En 2017, plus de 68.000 cas de violences domestiques ont été signalés au Brésil. Toutefois, il ne s'agit que de la partie émergée de l'iceberg à en croire les chiffres de l'ONU: seuls 10% des faits de violences conjugales seraient rapportés à la police dans le monde. En conséquence, l'État brésilien Mato Grosso do Sul, situé dans le centre-ouest du pays, a décidé la même année de créer le programme Mãos Empenhadas Contra a Violência (Les Mains engagées contre la violence).

Avec pour objectif de former les professionnels des salons de beauté à reconnaître les signes de violences domestiques auprès de leur clientèle féminine, l'initiative a déjà accompagné des centaines d'esthéticiennes et coiffeuses dans la ville de Campo Grande. Dernièrement, la formation a même été étendue aux barbiers pour atteindre non pas les victimes mais les potentiels agresseurs.

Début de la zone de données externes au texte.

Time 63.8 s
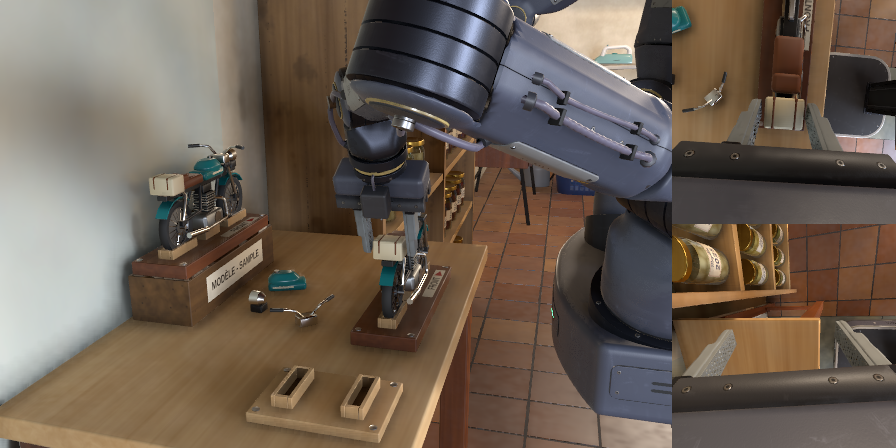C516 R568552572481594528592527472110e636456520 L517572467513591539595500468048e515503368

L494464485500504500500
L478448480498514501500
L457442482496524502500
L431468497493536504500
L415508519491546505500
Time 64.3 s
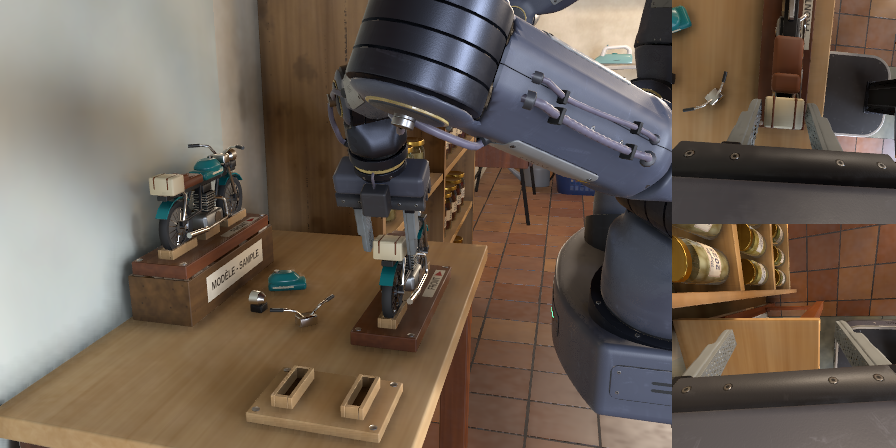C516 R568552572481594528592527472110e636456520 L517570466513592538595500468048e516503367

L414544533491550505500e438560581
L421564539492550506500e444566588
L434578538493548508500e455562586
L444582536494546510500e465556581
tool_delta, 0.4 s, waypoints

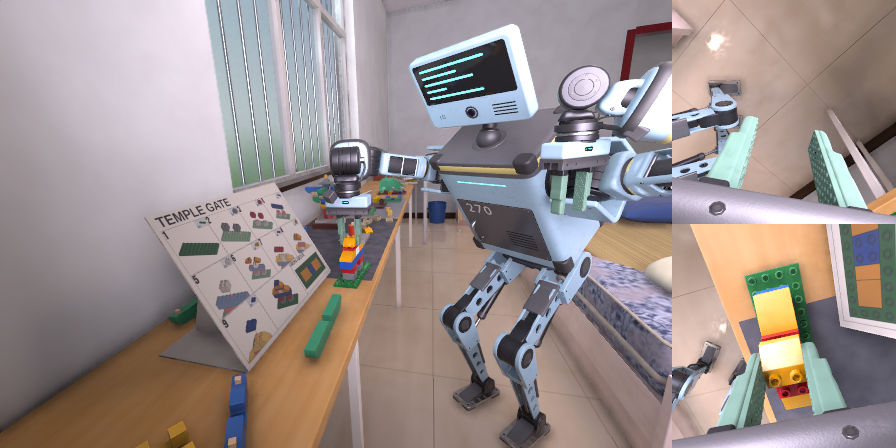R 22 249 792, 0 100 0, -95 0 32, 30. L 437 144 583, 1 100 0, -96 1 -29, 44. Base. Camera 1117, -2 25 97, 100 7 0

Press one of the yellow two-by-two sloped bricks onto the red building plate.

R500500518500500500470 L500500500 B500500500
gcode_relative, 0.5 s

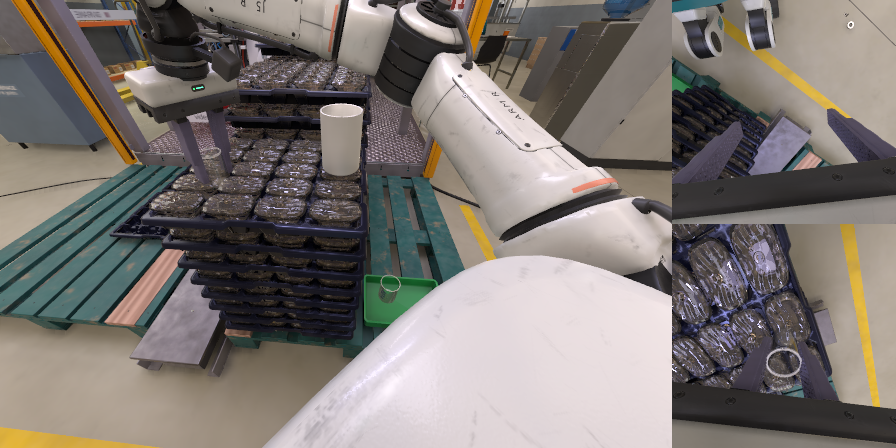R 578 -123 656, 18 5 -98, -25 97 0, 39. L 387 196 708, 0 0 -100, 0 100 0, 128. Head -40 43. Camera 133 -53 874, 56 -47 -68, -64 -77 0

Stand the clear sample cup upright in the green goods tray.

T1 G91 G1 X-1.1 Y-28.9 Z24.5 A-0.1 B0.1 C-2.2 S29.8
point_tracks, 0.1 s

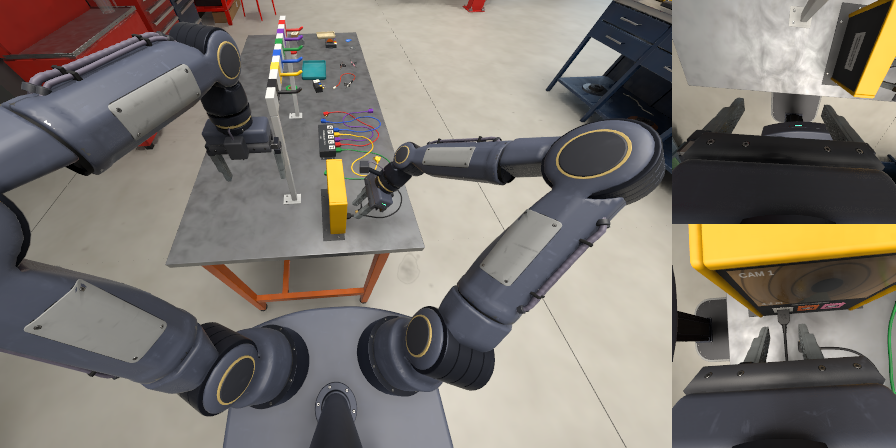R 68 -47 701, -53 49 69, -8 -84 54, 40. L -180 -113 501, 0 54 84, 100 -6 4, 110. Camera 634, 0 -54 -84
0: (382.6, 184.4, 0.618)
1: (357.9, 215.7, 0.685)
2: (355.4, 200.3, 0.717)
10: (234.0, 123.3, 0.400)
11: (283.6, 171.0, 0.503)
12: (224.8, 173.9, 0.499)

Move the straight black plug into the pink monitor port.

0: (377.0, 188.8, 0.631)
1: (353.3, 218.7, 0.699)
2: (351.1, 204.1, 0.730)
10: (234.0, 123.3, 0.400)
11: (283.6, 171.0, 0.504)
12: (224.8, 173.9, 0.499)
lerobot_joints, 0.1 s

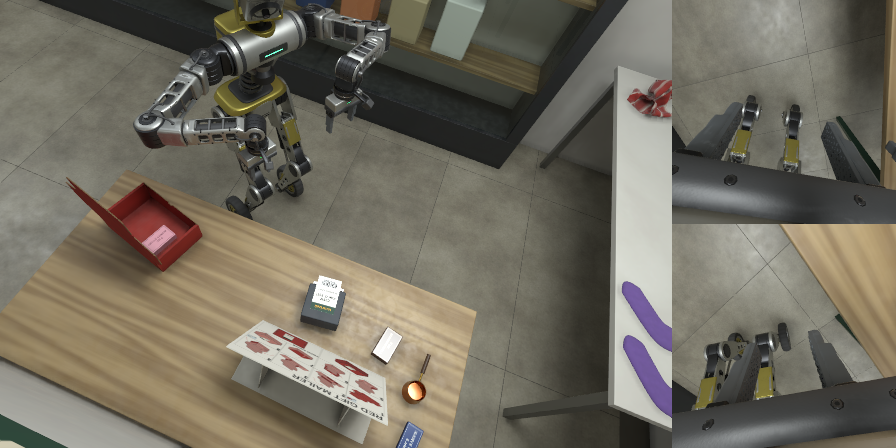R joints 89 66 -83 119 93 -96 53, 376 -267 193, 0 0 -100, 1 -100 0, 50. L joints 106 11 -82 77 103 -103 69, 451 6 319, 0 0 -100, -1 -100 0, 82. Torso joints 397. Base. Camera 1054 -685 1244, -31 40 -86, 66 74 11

Éduquer un pays habitué aux féminicides

L'enjeu est plutôt de sensibiliser les professionnels masculins à la cause féministe, en leur expliquant les origines du sexisme. Leurs clients, souvent inconscients de la violence qui peut régner au sein d'un foyer, peuvent ainsi apprendre beaucoup au contact des barbiers. The Independent rapporte les propos de Renan Silveira, employé d'un barbershop de Campo Grande qui a participé à une session de formation de Mãos Empenhadas Contra a Violência: «Nous avons été invités à participer au programme, et nous avons pensé que c'était très cool d'apporter ce type d'informations dans les barbershops, qui peuvent souvent être des environnements dits machos.»

Les premières leçons destinées aux barbiers ont été enseignées en ligne à cause de la pandémie de Covid, qui a d'ailleurs entraîné une hausse de 431% des cas de violences domestiques pendant les périodes de confinement, d'après le Forum brésilien sur la sécurité publique.

Au Brésil, tristement classé cinquième pays du monde le plus touché par les féminicides, l'enjeu de l'éducation aux sujets de violences envers les femmes est plus que nécessaire, tant auprès des hommes que des femmes. «Il y a encore des femmes qui pensent que si elles quittent leurs agresseurs, elles commettront un crime –l'abandon du foyer– qui n'existe pas», souligne Jacqueline Machado, créatrice du programme Mãos Empenhadas Contra a Violência et juge. D'après elle, une immense majorité des femmes victimes de violences domestiques au sein de l'État Mato Grosso do Sul ne poursuivent pas leur (ex-)compagnon en justice.

Si, au total, les salons de beauté partenaires du programme peuvent atteindre environ 22.000 clientes par mois, les professionnels ne sont parvenus à aider que 63 femmes à porter plainte jusque-là. Malgré ce faible chiffre, l'initiative est encourageante et a également été adoptée par les départements de la justice des États de São Paulo, de Rio Grande do Sul ou encore de Rio de Janeiro. Toutefois, l'avocate Isabela Del Monde rappelle que ces aides individuelles ne sont pas suffisantes pour sauver les milliers de femmes victimes de violences domestiques chaque année, et qu'elles ne peuvent pas remplacer des politiques publiques permettant de réduire ce taux de violence: «Il nous faut des investissements publics pour améliorer l'ensemble du système. La réponse doit être structurelle.»